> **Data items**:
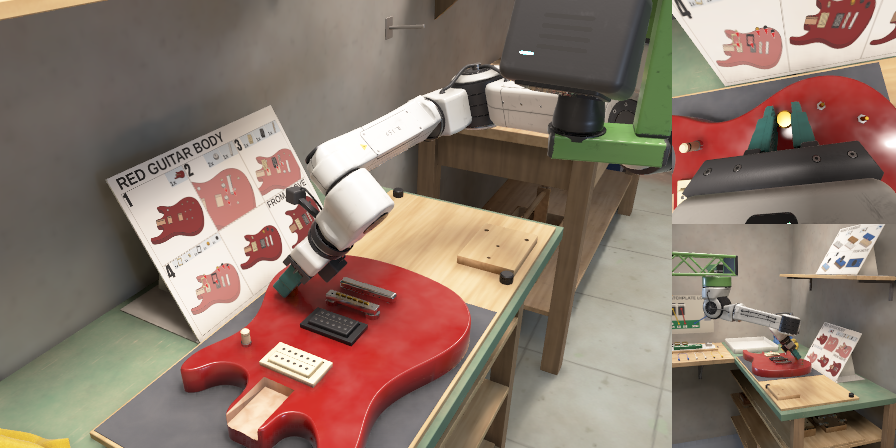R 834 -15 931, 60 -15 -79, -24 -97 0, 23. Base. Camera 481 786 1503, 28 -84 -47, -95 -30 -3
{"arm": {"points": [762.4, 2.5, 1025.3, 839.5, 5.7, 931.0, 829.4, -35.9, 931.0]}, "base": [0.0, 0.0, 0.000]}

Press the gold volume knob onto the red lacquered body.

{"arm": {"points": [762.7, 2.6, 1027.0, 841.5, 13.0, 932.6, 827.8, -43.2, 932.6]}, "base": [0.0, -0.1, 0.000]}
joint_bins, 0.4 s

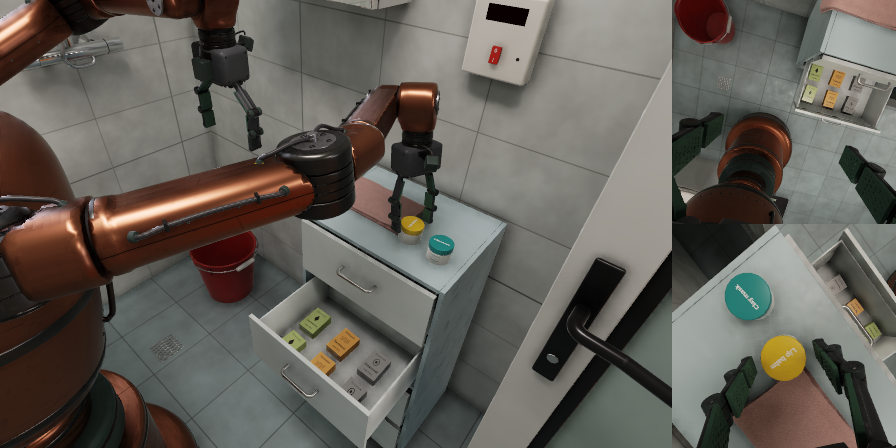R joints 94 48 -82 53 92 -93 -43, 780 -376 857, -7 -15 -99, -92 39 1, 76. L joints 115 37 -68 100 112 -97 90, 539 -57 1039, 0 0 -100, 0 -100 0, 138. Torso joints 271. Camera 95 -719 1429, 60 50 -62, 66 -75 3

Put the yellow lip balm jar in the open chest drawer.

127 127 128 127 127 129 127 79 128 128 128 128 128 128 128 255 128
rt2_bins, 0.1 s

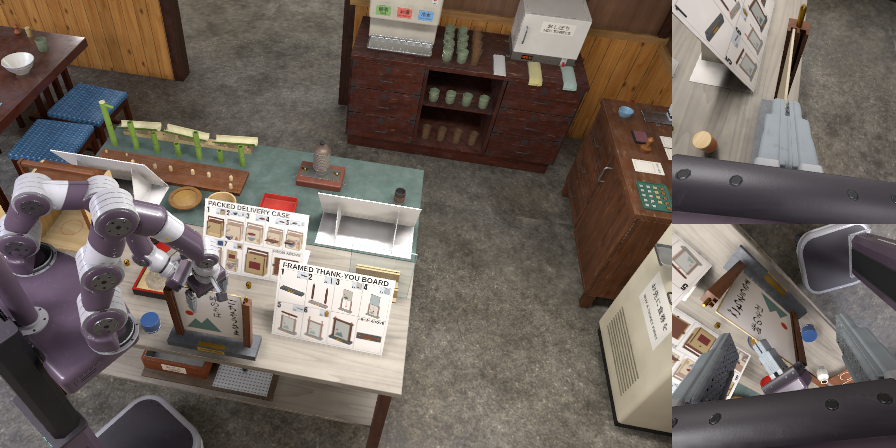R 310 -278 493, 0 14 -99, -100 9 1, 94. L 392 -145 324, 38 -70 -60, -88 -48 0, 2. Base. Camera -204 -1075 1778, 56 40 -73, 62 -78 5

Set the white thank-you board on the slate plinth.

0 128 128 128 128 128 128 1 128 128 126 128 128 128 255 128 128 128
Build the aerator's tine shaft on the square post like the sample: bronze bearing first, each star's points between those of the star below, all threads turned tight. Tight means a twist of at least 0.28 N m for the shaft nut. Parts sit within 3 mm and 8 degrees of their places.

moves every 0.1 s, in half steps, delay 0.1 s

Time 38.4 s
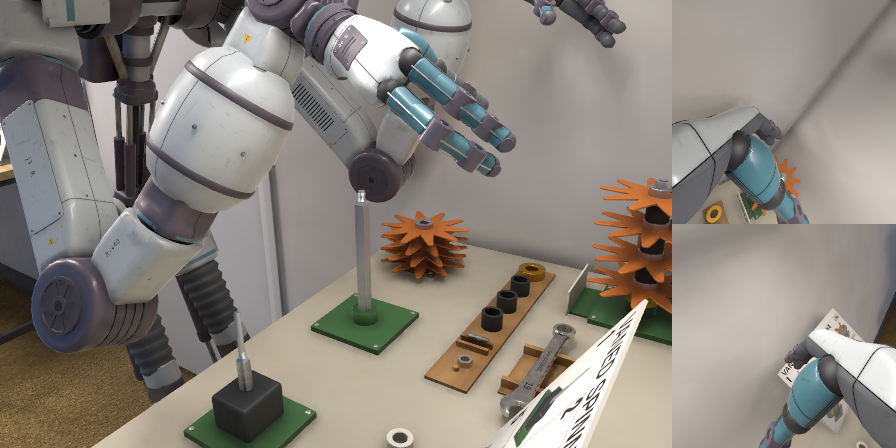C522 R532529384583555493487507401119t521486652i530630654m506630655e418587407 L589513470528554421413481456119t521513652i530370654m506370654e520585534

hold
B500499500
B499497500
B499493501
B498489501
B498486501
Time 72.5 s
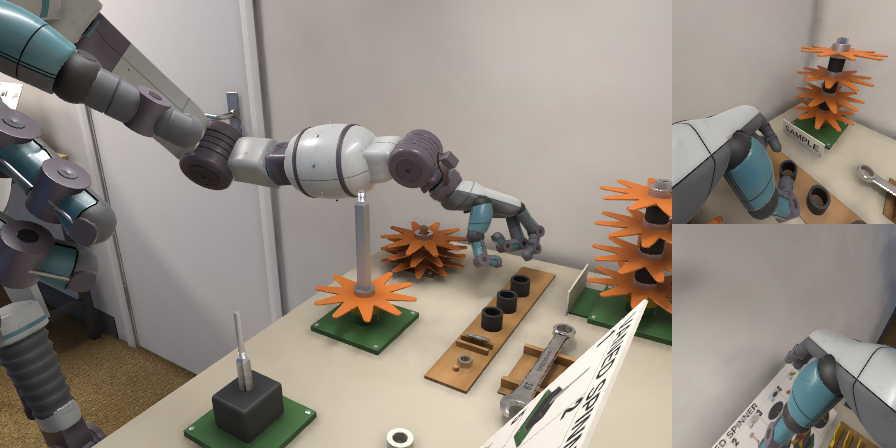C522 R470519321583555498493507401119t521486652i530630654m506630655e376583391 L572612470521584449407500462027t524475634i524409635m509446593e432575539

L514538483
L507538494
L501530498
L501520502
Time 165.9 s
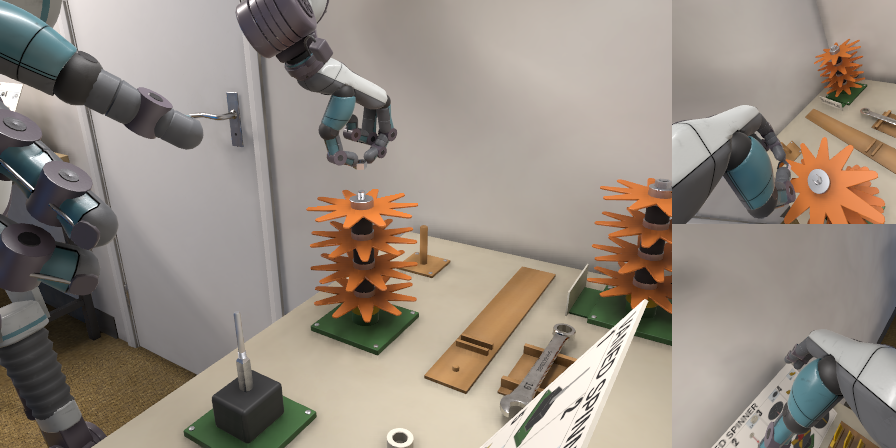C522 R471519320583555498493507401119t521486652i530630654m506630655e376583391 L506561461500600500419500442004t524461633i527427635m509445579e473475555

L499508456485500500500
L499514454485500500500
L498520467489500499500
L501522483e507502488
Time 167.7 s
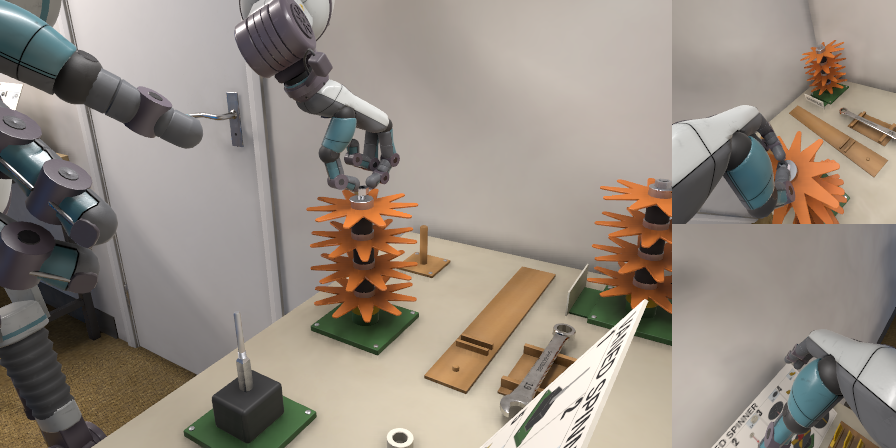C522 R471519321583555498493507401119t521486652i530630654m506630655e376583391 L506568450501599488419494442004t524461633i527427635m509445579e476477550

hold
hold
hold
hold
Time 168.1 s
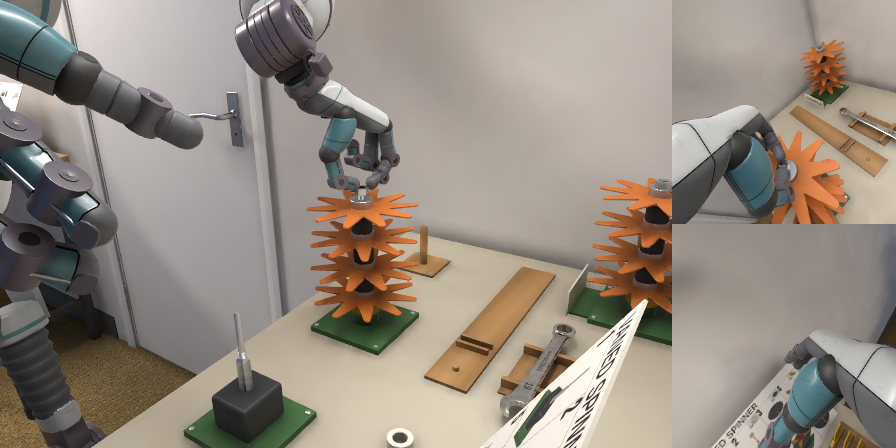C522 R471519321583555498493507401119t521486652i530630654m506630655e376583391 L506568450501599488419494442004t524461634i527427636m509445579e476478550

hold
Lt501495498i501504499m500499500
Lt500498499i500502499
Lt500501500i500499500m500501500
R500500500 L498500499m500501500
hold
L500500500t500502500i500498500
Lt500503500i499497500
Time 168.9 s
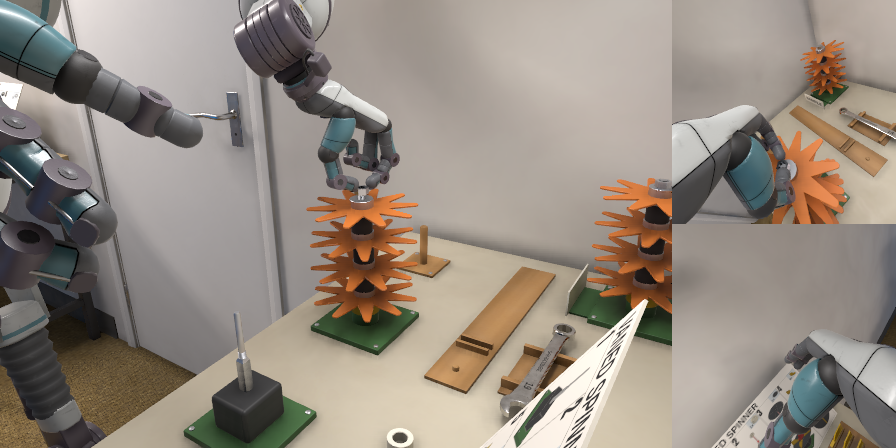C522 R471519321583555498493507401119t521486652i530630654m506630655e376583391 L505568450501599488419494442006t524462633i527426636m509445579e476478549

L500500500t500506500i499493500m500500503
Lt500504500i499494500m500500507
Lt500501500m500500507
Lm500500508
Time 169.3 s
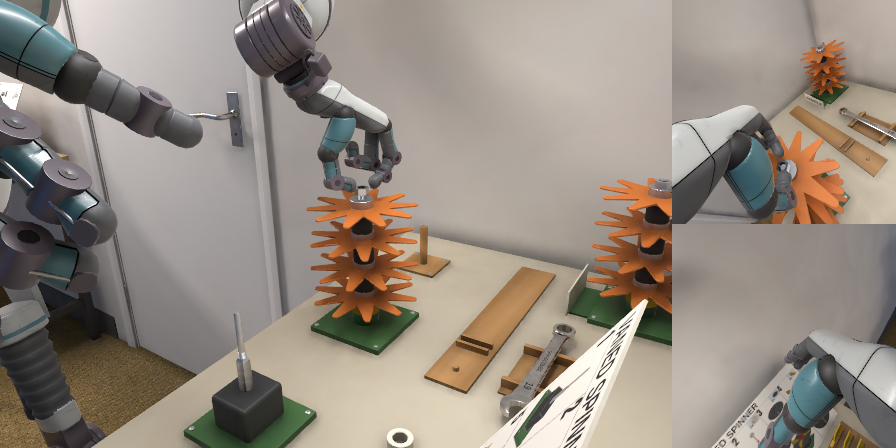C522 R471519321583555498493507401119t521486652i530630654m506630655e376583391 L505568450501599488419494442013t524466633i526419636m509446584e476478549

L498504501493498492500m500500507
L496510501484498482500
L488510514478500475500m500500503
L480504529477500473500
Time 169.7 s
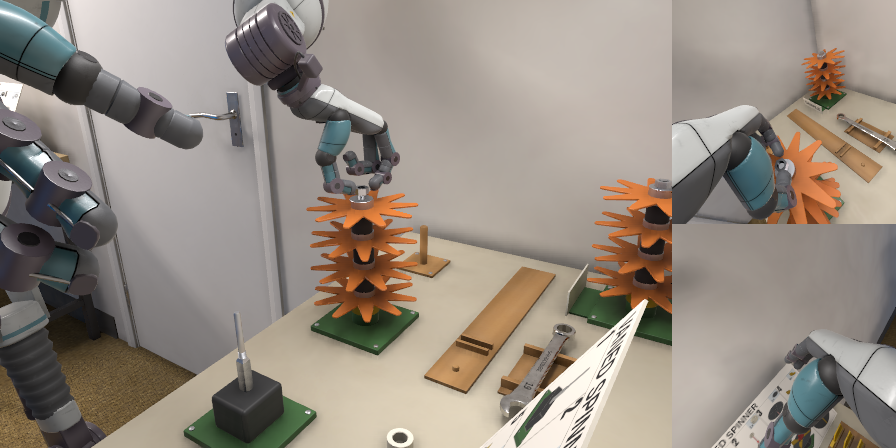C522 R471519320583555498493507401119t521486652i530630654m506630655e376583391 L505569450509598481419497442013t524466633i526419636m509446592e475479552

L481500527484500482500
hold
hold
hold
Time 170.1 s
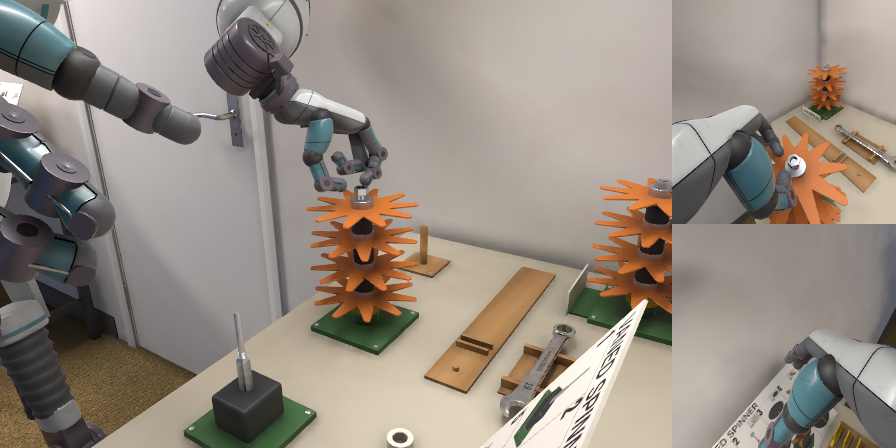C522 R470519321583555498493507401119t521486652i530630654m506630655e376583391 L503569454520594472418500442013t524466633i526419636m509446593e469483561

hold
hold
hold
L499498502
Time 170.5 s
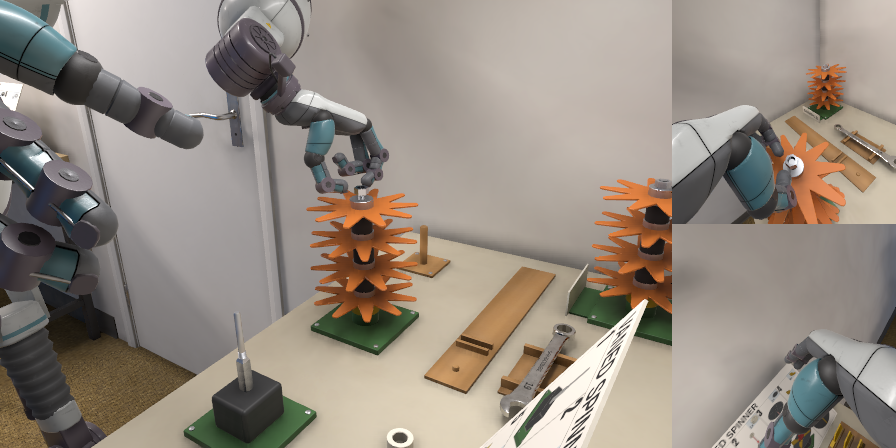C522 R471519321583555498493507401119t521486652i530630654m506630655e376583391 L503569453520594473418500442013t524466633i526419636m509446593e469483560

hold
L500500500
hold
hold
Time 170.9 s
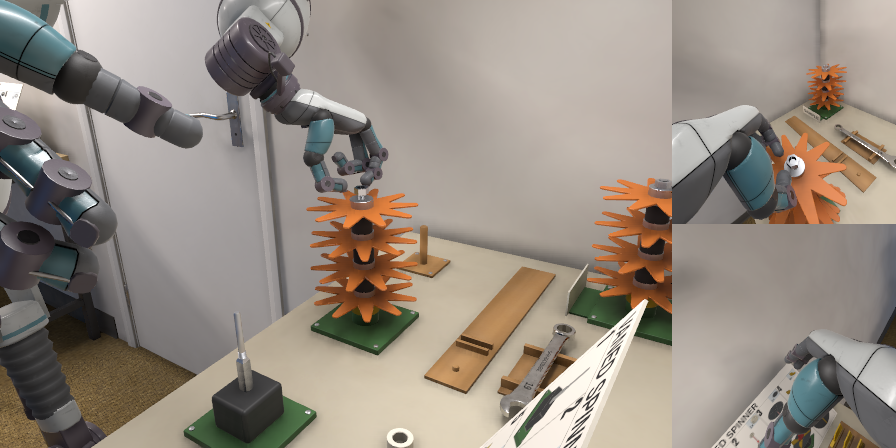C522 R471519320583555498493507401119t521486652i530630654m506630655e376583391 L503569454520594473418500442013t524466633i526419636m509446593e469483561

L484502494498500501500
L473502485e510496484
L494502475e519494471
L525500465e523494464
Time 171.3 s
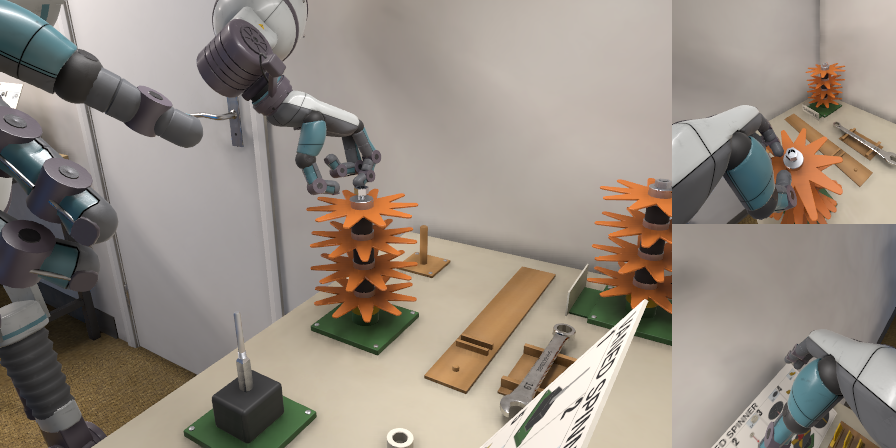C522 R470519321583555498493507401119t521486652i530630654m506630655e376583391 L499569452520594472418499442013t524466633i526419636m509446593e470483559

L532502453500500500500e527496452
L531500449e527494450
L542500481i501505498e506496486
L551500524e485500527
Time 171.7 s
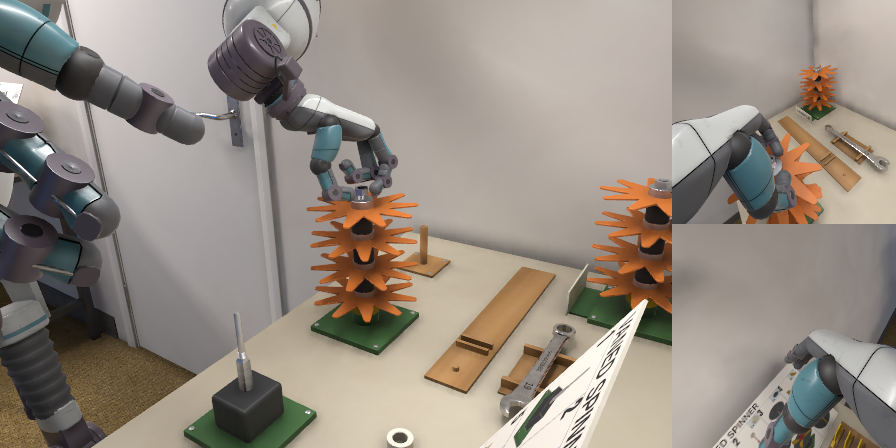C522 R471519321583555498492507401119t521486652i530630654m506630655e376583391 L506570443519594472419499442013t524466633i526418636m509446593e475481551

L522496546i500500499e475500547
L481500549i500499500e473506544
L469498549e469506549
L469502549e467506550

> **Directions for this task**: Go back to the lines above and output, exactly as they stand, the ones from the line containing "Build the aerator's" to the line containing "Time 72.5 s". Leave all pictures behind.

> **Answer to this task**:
Build the aerator's tine shaft on the square post like the sample: bronze bearing first, each star's points between those of the star below, all threads turned tight. Tight means a twist of at least 0.28 N m for the shaft nut. Parts sit within 3 mm and 8 degrees of their places.

moves every 0.1 s, in half steps, delay 0.1 s

Time 38.4 s
C522 R532529384583555493487507401119t521486652i530630654m506630655e418587407 L589513470528554421413481456119t521513652i530370654m506370654e520585534

hold
B500499500
B499497500
B499493501
B498489501
B498486501
Time 72.5 s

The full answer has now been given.